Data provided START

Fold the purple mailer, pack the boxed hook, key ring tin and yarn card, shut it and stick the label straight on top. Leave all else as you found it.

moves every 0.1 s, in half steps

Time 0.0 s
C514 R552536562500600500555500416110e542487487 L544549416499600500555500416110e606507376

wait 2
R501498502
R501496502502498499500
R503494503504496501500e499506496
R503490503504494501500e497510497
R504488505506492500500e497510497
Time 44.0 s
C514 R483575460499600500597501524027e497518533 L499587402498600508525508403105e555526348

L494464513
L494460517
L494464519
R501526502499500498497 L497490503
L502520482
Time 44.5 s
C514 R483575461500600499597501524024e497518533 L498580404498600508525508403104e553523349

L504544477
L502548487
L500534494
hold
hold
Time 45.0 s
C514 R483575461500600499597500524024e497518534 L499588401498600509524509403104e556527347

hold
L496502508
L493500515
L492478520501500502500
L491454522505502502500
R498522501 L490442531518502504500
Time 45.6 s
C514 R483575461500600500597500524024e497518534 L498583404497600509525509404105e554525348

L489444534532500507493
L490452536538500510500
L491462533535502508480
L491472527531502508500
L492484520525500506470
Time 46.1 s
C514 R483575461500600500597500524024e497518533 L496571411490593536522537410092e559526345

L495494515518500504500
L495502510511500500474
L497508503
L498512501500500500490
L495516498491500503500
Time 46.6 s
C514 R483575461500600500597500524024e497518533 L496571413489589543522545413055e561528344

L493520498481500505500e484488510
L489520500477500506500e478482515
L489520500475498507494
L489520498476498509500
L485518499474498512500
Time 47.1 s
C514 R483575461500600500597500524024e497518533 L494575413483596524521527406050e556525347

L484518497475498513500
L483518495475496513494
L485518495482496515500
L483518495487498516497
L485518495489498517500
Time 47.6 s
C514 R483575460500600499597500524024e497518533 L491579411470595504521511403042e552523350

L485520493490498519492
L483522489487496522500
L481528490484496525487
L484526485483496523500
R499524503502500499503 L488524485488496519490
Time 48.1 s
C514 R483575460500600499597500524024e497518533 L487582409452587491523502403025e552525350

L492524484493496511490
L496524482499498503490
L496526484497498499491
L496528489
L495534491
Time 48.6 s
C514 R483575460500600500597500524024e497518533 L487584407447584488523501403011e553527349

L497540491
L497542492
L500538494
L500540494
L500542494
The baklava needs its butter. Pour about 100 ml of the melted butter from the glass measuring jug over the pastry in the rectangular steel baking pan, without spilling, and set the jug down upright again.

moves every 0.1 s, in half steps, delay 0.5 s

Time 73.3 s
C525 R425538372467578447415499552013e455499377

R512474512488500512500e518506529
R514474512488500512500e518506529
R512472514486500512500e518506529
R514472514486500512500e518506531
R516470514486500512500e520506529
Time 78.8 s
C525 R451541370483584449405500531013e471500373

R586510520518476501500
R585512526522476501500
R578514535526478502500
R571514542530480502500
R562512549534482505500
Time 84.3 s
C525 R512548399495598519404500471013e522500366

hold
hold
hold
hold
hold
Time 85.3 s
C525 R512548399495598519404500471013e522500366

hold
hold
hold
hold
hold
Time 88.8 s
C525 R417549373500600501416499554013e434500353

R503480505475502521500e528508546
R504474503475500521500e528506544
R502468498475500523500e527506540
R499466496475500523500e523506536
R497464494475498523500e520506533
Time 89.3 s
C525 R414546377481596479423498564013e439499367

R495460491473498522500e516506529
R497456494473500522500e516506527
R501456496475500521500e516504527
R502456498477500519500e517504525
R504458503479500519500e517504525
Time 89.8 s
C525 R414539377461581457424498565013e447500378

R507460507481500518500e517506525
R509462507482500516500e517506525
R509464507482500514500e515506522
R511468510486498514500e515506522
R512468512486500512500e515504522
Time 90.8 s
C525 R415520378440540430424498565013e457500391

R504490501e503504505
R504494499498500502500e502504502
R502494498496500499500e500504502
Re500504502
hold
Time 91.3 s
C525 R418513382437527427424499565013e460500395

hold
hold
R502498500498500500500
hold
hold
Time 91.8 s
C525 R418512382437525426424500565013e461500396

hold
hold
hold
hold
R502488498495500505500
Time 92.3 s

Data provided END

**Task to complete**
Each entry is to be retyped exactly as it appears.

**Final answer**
Fold the purple mailer, pack the boxed hook, key ring tin and yarn card, shut it and stick the label straight on top. Leave all else as you found it.

moves every 0.1 s, in half steps

Time 0.0 s
C514 R552536562500600500555500416110e542487487 L544549416499600500555500416110e606507376

wait 2
R501498502
R501496502502498499500
R503494503504496501500e499506496
R503490503504494501500e497510497
R504488505506492500500e497510497
Time 44.0 s
C514 R483575460499600500597501524027e497518533 L499587402498600508525508403105e555526348

L494464513
L494460517
L494464519
R501526502499500498497 L497490503
L502520482
Time 44.5 s
C514 R483575461500600499597501524024e497518533 L498580404498600508525508403104e553523349

L504544477
L502548487
L500534494
hold
hold
Time 45.0 s
C514 R483575461500600499597500524024e497518534 L499588401498600509524509403104e556527347

hold
L496502508
L493500515
L492478520501500502500
L491454522505502502500
R498522501 L490442531518502504500
Time 45.6 s
C514 R483575461500600500597500524024e497518534 L498583404497600509525509404105e554525348

L489444534532500507493
L490452536538500510500
L491462533535502508480
L491472527531502508500
L492484520525500506470
Time 46.1 s
C514 R483575461500600500597500524024e497518533 L496571411490593536522537410092e559526345

L495494515518500504500
L495502510511500500474
L497508503
L498512501500500500490
L495516498491500503500
Time 46.6 s
C514 R483575461500600500597500524024e497518533 L496571413489589543522545413055e561528344

L493520498481500505500e484488510
L489520500477500506500e478482515
L489520500475498507494
L489520498476498509500
L485518499474498512500
Time 47.1 s
C514 R483575461500600500597500524024e497518533 L494575413483596524521527406050e556525347

L484518497475498513500
L483518495475496513494
L485518495482496515500
L483518495487498516497
L485518495489498517500
Time 47.6 s
C514 R483575460500600499597500524024e497518533 L491579411470595504521511403042e552523350

L485520493490498519492
L483522489487496522500
L481528490484496525487
L484526485483496523500
R499524503502500499503 L488524485488496519490
Time 48.1 s
C514 R483575460500600499597500524024e497518533 L487582409452587491523502403025e552525350

L492524484493496511490
L496524482499498503490
L496526484497498499491
L496528489
L495534491
Time 48.6 s
C514 R483575460500600500597500524024e497518533 L487584407447584488523501403011e553527349

L497540491
L497542492
L500538494
L500540494
L500542494
The baklava needs its butter. Pour about 100 ml of the melted butter from the glass measuring jug over the pastry in the rectangular steel baking pan, without spilling, and set the jug down upright again.

moves every 0.1 s, in half steps, delay 0.5 s

Time 73.3 s
C525 R425538372467578447415499552013e455499377

R512474512488500512500e518506529
R514474512488500512500e518506529
R512472514486500512500e518506529
R514472514486500512500e518506531
R516470514486500512500e520506529
Time 78.8 s
C525 R451541370483584449405500531013e471500373

R586510520518476501500
R585512526522476501500
R578514535526478502500
R571514542530480502500
R562512549534482505500
Time 84.3 s
C525 R512548399495598519404500471013e522500366

hold
hold
hold
hold
hold
Time 85.3 s
C525 R512548399495598519404500471013e522500366

hold
hold
hold
hold
hold
Time 88.8 s
C525 R417549373500600501416499554013e434500353

R503480505475502521500e528508546
R504474503475500521500e528506544
R502468498475500523500e527506540
R499466496475500523500e523506536
R497464494475498523500e520506533
Time 89.3 s
C525 R414546377481596479423498564013e439499367

R495460491473498522500e516506529
R497456494473500522500e516506527
R501456496475500521500e516504527
R502456498477500519500e517504525
R504458503479500519500e517504525
Time 89.8 s
C525 R414539377461581457424498565013e447500378

R507460507481500518500e517506525
R509462507482500516500e517506525
R509464507482500514500e515506522
R511468510486498514500e515506522
R512468512486500512500e515504522
Time 90.8 s
C525 R415520378440540430424498565013e457500391

R504490501e503504505
R504494499498500502500e502504502
R502494498496500499500e500504502
Re500504502
hold
Time 91.3 s
C525 R418513382437527427424499565013e460500395

hold
hold
R502498500498500500500
hold
hold
Time 91.8 s
C525 R418512382437525426424500565013e461500396

hold
hold
hold
hold
R502488498495500505500
Time 92.3 s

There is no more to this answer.